Fake identities to be available without prescription

Now, let’s get this right. the purpose of the government’s ID card scheme is to make identity theft more difficult. So here’s how it will work, according to this Guardian report.

High street chemists, post offices and photo shops are to be used to record the electronic fingerprints and other biometric data needed for the national identity card scheme, the home secretary, Jacqui Smith, is to announce today.

The decision to use high street shops sidesteps the need for the Home Office to set up a network of enrolment centres with mobile units to operate in rural areas.

The move comes as the latest Home Office report to parliament on the costs of the scheme show they have risen by a further £221m to a total of £5.3bn over the next 10 years. That figure excludes the costs to other government departments and agencies of scanners and other equipment for verifying the identity of those trying to access public services…

So, who will vet Boots employees? Luckily, this nonsense is unlikely to survive New Labour’s forthcoming election defeat.

RSS RIP?

Steve Gillmor thinks it’s dead.

It’s time to get completely off RSS and switch to Twitter. RSS just doesn’t cut it anymore. The River of News has become the East River of news, which means it’s not worth swimming in if you get my drift.

I haven’t been in Google Reader for months. Google Reader is the dominant RSS reader. I’ve done the math: Twitter 365 Google Reader 0. All my RSS feeds are in Google Reader. I don’t go there any more. Since all my feeds are in Google Reader and I don’t go there, I don’t use RSS anymore.

Wolfram Alpha vs Google

At last, some data. David Talbot got a login id from Wolfram and ran some comparative tests. For example:

SEARCH TERM: 10 pounds kilograms

WOLFRAM ALPHA: The site informed me that it interpreted my search term as an effort to multiply "10 pounds" by "1 kilogram" and gave me this result: 4.536 kg2 (kilograms squared) or 22.05 lb2 (pounds squared).
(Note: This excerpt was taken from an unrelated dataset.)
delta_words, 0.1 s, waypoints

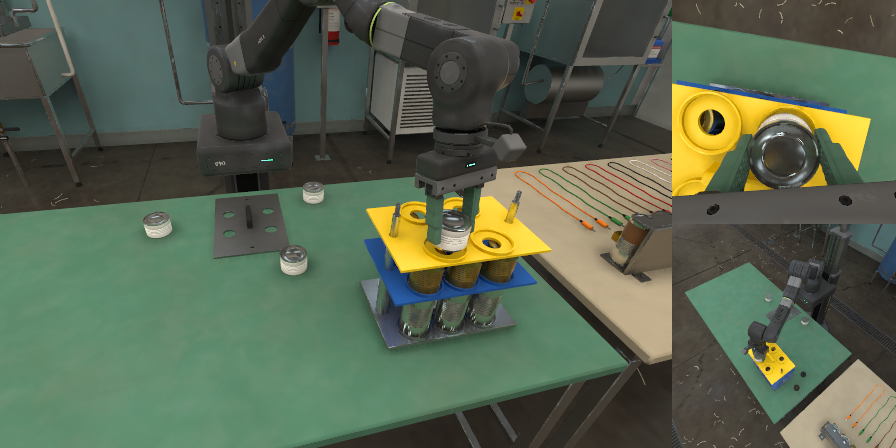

GOOGLE: Google gave me links to various metric conversion sites.

Tentative conclusion: the semantic web is still a long way off. The problem of search is only about 5% solved. Google accounts for 3% of that. Mr Talbot’s experiments suggest that Wolfram isn’t going to move it much beyond 6%. Still, it’s progress. And Google could do with some competition,

Bluebells

High point of this Bank Holiday was a walk in a wood carpeted with bluebells.

Flickr versions here and here.

LATER: Nice message from Harry M:

Glad to see that yours are the native British variety. Round my neck of the woods we have been invaded by the Spanish variety which hybridises with the native and produces inferior offspring. See Bluebells in Wikipedia. From which an extract below.

“In Britain and probably elsewhere there has been extensive hybridisation with the introduced Hyacinthoides hispanica producing fertile seeds. This has produced hybrid swarms around sites of introductions and, since the the hybrids are able to thrive in a wider range of environmental conditions, the hybrids are frequently out-competing the native Bluebells. Hybrids show a great range of characteristics and any one of the following features indicates some hybridisation. Stems upright and not nodding; flowers borne on more than one side of the flowing stem; the flower is more open and bell shaped and does not have a long and more or less parallel sided tube; the anthers, at least when young are blue or cyan and not white or cream; the leaves are broader; the scent is less strong and less sweet.”

Wolfram Alpha hype machine gathers speed

Well, well. “An invention that could change the internet for ever” is how the guy in the Indie describes it.

The biggest internet revolution for a generation will be unveiled this month with the launch of software that will understand questions and give specific, tailored answers in a way that the web has never managed before.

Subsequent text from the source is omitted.